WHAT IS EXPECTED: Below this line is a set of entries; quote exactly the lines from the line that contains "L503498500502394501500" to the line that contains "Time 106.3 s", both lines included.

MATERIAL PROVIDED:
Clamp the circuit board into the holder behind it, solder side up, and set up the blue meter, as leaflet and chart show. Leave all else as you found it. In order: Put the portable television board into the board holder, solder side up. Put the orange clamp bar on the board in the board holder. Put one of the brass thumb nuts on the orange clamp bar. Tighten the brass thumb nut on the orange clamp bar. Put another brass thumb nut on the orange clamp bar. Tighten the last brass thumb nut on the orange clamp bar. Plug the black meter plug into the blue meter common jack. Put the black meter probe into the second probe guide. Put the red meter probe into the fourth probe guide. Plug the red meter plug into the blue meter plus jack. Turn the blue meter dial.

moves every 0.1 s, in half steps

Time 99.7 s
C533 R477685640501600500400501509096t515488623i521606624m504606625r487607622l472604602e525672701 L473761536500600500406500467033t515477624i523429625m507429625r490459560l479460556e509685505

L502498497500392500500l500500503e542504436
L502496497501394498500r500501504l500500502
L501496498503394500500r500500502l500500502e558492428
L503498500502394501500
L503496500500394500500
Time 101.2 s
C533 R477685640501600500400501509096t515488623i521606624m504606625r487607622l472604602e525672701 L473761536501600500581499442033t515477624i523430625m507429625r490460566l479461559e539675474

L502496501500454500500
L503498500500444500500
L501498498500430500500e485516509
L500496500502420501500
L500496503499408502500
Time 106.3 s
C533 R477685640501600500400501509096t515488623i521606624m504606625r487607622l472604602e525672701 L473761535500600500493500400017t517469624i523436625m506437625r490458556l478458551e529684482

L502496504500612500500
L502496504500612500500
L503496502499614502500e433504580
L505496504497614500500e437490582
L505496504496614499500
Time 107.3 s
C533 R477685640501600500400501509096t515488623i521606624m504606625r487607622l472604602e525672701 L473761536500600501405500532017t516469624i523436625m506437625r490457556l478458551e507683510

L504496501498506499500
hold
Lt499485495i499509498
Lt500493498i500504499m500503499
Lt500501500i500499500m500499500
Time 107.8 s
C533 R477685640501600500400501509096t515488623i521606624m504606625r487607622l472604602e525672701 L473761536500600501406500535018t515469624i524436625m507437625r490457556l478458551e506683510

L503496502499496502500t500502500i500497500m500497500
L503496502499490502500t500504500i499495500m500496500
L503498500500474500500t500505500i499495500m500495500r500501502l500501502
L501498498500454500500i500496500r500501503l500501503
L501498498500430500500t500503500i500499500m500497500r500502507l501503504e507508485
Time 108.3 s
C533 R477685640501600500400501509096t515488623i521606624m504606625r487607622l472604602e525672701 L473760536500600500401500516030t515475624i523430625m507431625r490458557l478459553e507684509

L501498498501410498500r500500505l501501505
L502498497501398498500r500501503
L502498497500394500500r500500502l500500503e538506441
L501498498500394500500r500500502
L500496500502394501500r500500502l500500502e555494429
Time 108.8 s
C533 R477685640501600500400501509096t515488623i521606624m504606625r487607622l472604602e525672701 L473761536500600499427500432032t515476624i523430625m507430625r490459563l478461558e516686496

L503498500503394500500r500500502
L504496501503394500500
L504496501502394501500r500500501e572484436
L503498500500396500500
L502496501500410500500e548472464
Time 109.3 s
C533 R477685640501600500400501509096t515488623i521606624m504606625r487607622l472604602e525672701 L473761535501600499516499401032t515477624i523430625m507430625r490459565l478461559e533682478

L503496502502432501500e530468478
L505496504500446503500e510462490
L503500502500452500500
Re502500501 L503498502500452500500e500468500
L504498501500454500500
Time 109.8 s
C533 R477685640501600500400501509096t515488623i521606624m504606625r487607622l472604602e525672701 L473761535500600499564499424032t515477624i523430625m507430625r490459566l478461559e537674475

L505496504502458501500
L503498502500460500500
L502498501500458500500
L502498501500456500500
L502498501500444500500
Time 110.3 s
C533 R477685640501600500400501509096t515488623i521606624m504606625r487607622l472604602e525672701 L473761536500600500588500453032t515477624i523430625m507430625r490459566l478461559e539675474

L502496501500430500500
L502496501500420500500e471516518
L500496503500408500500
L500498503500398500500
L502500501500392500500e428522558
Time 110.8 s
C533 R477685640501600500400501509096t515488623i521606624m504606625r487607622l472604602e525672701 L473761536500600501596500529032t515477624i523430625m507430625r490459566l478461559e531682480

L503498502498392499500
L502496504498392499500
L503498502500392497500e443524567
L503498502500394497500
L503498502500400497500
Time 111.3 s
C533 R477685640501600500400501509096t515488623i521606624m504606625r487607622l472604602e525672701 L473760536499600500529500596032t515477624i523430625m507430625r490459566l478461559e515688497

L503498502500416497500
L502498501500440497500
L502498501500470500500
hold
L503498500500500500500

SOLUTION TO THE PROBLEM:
L503498500502394501500
L503496500500394500500
Time 101.2 s
C533 R477685640501600500400501509096t515488623i521606624m504606625r487607622l472604602e525672701 L473761536501600500581499442033t515477624i523430625m507429625r490460566l479461559e539675474

L502496501500454500500
L503498500500444500500
L501498498500430500500e485516509
L500496500502420501500
L500496503499408502500
Time 106.3 s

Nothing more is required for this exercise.